La Cour de cassation décide depuis longtemps que le point de départ de la prescription d’une action en responsabilité délictuelle est la réalisation du dommage ou la date à laquelle il est révélé à la victime si celle-ci établit qu’elle n’en avait pas eu précédemment connaissance.
Sommaire
Le principe de la liberté du commerce
Le principe de la liberté du commerce implique qu’un produit qui n’est pas l’objet de droits privatifs peut être librement reproduit et commercialisé à moins que la reproduction ou l’imitation du produit ait pour objet ou pour effet de créer un risque de confusion entre les produits dans l’esprit du public, comportement déloyal constitutif d’une faute au sens de l’article 1240 du code civil.
Le parasitisme
Le parasitisme consiste, pour un opérateur économique, à se placer dans le sillage d’un autre afin de tirer profit, sans rien dépenser, de ses efforts et de son savoir-faire, de la notoriété acquise ou des investissements consentis.
La charge de la preuve
La demande en concurrence déloyale et parasitaire présente un fondement délictuel et il incombe en conséquence au demandeur de rapporter la preuve d’un agissement fautif des défendeurs commis à son préjudice par la création d’un risque de confusion et / ou la captation des investissements consentis pour développer un produit phare.
Dans cette affaire, les sociétés VF reprochent à M. [G], à la société Super Brand Licencing, à la société Artextyl et à la société The Outdoor Company des faits qu’elles considèrent comme distincts de ceux de la contrefaçon de marques par la reprise illicite des éléments marqueurs de l’environnement NAPAPIJRI notamment par l’usage systématique par la société Artextyl du motif « drapeau norvégien » sur les vêtements qu’elles considèrent comme un emprunt essentiel à l’univers NAPAPPIJRI comme l’usage du nom « geographic ». Elles invoquent également une démarche de parasitisme démontrée par la copie de la forme des vêtements et des campagnes de communication similaires.
Les sociétés Artextyl et The Outdoor Company leur opposent la prescription de l’action sur le fondement de l’article 2224 du code civil faisant valoir que les faits qui leur sont reprochés ont débuté en 2005 et ont perduré sans interruption jusqu’à l’introduction de la procédure en avril 2017, ces faits étant prescrits depuis le 17 juin 2013.
Elles ajoutent que les sociétés VF ont déjà été en litige en 2006 avec la société Artextyl et connaissaient ou à tout le moins ne pouvaient pas ne pas connaître les collections distribuées par cette société et les faits qu’elles dénoncent aujourd’hui.

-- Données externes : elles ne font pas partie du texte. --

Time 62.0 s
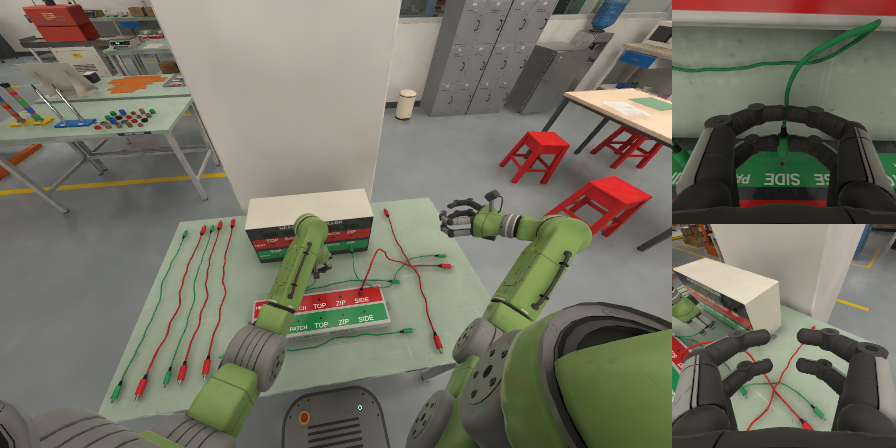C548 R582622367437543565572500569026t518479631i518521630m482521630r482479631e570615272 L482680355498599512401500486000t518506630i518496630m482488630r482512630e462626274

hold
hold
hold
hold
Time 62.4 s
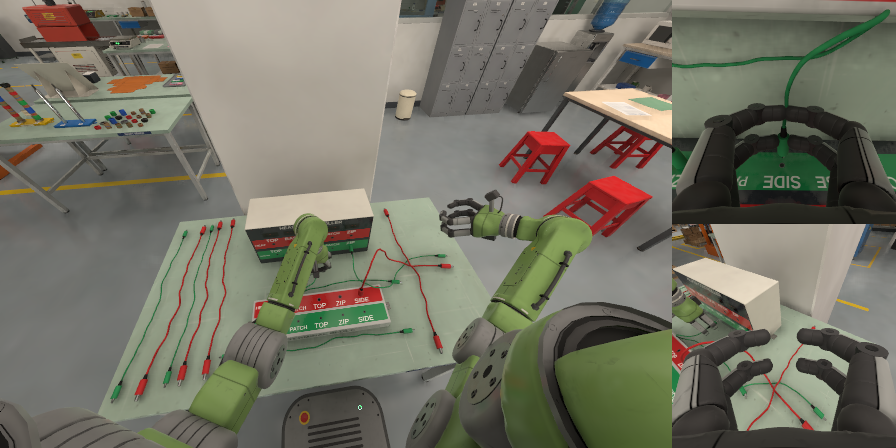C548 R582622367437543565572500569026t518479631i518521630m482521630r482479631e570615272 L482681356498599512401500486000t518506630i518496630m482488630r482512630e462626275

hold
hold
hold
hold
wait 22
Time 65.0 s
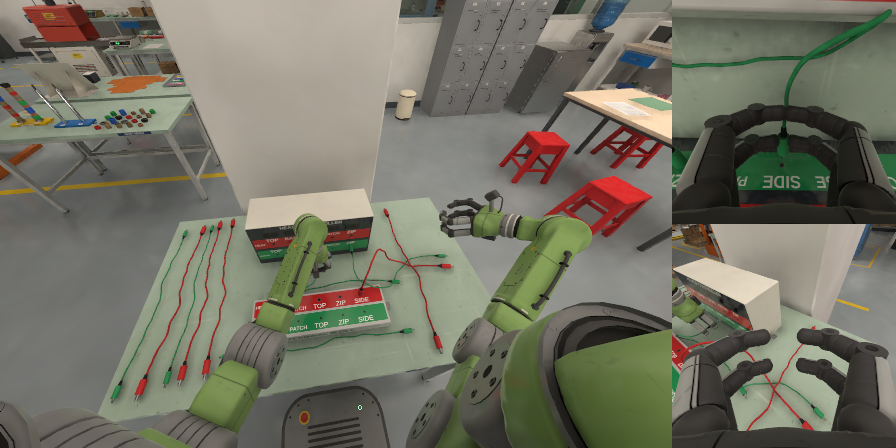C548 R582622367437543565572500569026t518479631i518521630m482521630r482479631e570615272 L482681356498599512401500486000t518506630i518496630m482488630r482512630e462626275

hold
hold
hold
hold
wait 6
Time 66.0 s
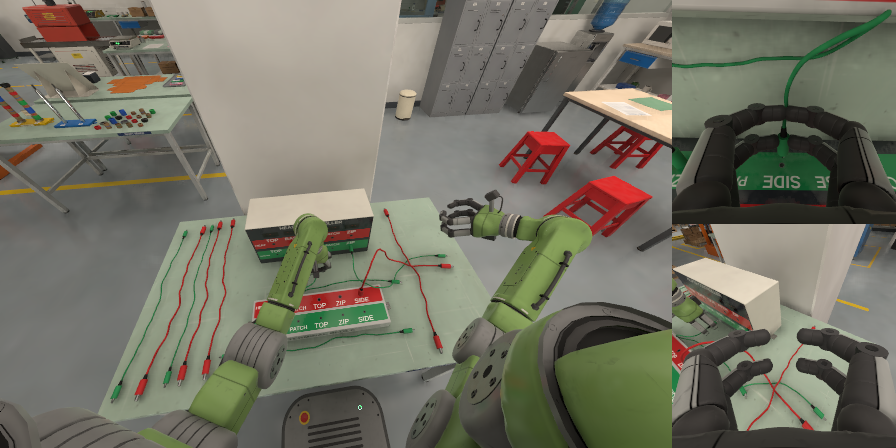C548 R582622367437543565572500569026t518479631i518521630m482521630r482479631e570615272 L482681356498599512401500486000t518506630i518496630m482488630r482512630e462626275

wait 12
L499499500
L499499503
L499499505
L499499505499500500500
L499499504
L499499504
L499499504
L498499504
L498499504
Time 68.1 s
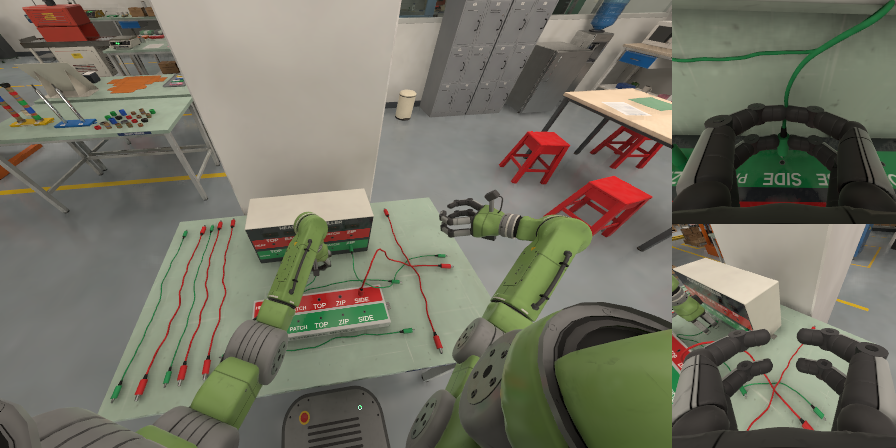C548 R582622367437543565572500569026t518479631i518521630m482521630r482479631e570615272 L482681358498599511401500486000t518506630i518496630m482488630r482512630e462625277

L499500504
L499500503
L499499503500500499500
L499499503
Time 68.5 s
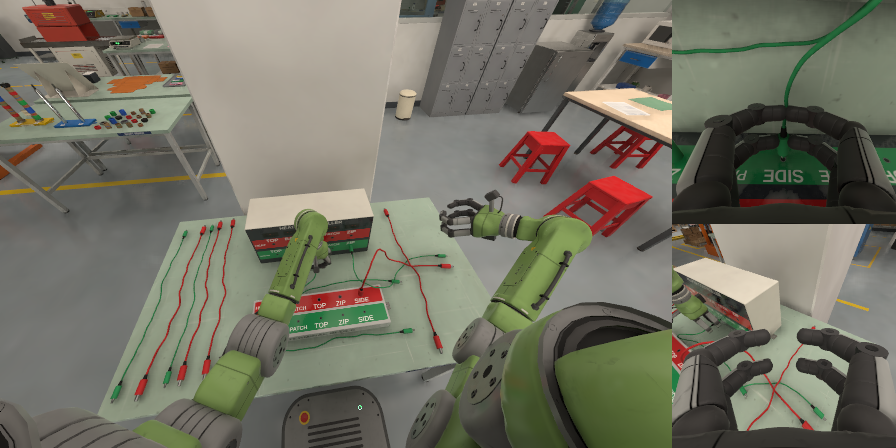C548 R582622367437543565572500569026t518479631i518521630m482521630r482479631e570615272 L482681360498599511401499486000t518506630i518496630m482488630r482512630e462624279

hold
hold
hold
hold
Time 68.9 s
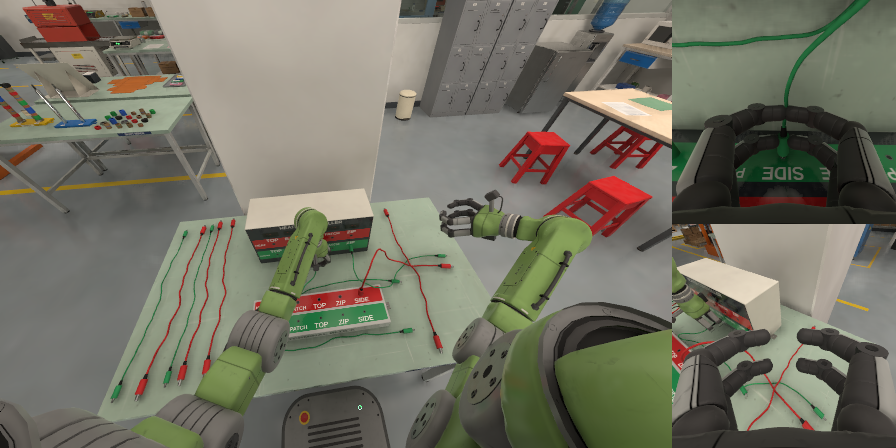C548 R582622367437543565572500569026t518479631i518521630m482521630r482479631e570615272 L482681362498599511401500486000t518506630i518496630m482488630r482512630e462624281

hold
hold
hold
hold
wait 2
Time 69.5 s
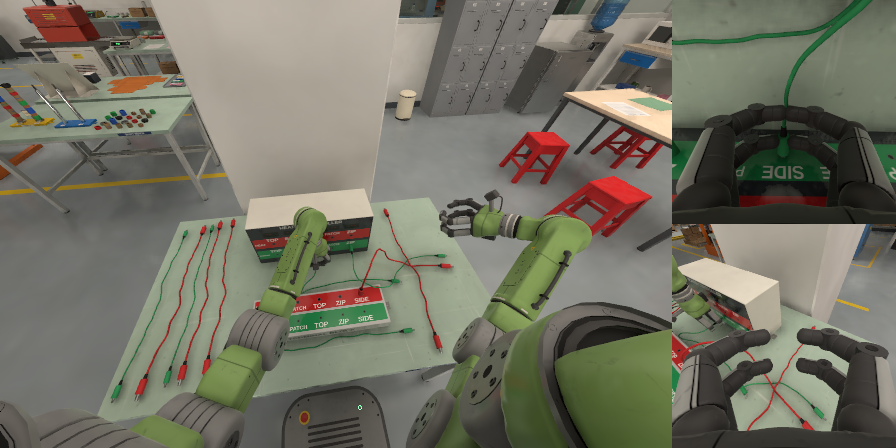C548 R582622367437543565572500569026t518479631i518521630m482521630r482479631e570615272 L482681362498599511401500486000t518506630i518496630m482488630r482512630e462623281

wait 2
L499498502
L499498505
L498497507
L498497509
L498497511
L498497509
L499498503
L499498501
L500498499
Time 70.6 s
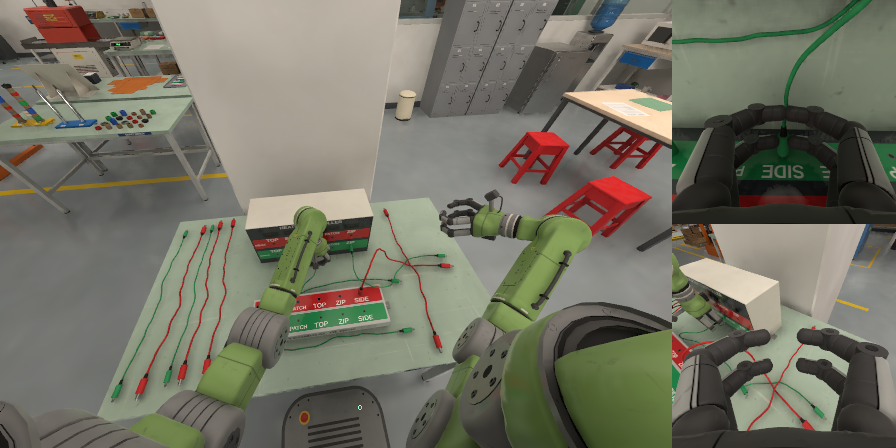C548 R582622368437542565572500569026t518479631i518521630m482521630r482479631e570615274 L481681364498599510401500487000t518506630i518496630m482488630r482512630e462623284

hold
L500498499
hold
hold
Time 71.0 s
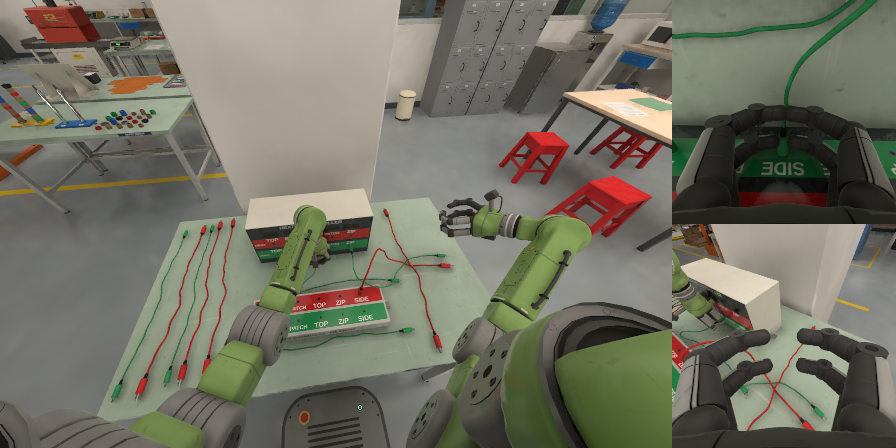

Les sociétés VF répliquent que la computation du délai de prescription de l’article 2224 du code civil telle qu’elle résulte de l’arrêt de la Cour de cassation du 26 février 2020 ne peut être appliquée à l’instance en cours, cette nouvelle interprétation aboutissant à priver les sociétés VF d’un procès équitable alors qu’elles ne pouvaient ni connaître, ni prévoir cette nouvelle règle jurisprudentielle. Elles ajoutent en tout état de cause que les intimées ne démontrent pas leur connaissance des faits invoqués avant 2012.
Le point de départ de l’action
Avant l’arrêt non publié rendu par la chambre commerciale de la Cour de cassation en date du 26 février 2020 (n° 18/19153), l’ensemble de la jurisprudence ne considérait pas que le délai de prescription de l’action en concurrence déloyale courait à compter du dernier fait connu.
En effet, la Cour de cassation décide depuis longtemps que le point de départ de la prescription d’une action en responsabilité délictuelle est la réalisation du dommage ou la date à laquelle il est révélé à la victime si celle-ci établit qu’elle n’en avait pas eu précédemment connaissance.
Aussi, outre que les exigences de la sécurité juridique et de protection de la confiance légitime des justiciables ne consacrent pas de droit acquis à une jurisprudence, il était prévisible pour les sociétés VF lors de leur action en concurrence déloyale, de nature délictuelle, soumise au régime de la prescription de l’article 2224 du code civil, introduite le 26 avril 2017, que le délai quinquennal partait du jour où elles ont connu ou aurait dû connaître les faits leur permettant de l’exercer, peu important que les agissements déloyaux se soient inscrits dans la durée, une telle décision ne résultant pas de l’interprétation nouvelle de dispositions qui sont en vigueur depuis la loi n°2008-561 du 17 juin 2008.
En conséquence, la décision de la Cour de cassation du 26 février 2020 ne constituant pas en tant que telle un revirement de jurisprudence fixant un nouveau point de départ du délai de prescription, son application n’aboutit pas à priver les sociétés VF d’un procès équitable au sens de l’article 6 § 1 de la Convention de sauvegarde des droits de l’homme et des libertés fondamentales.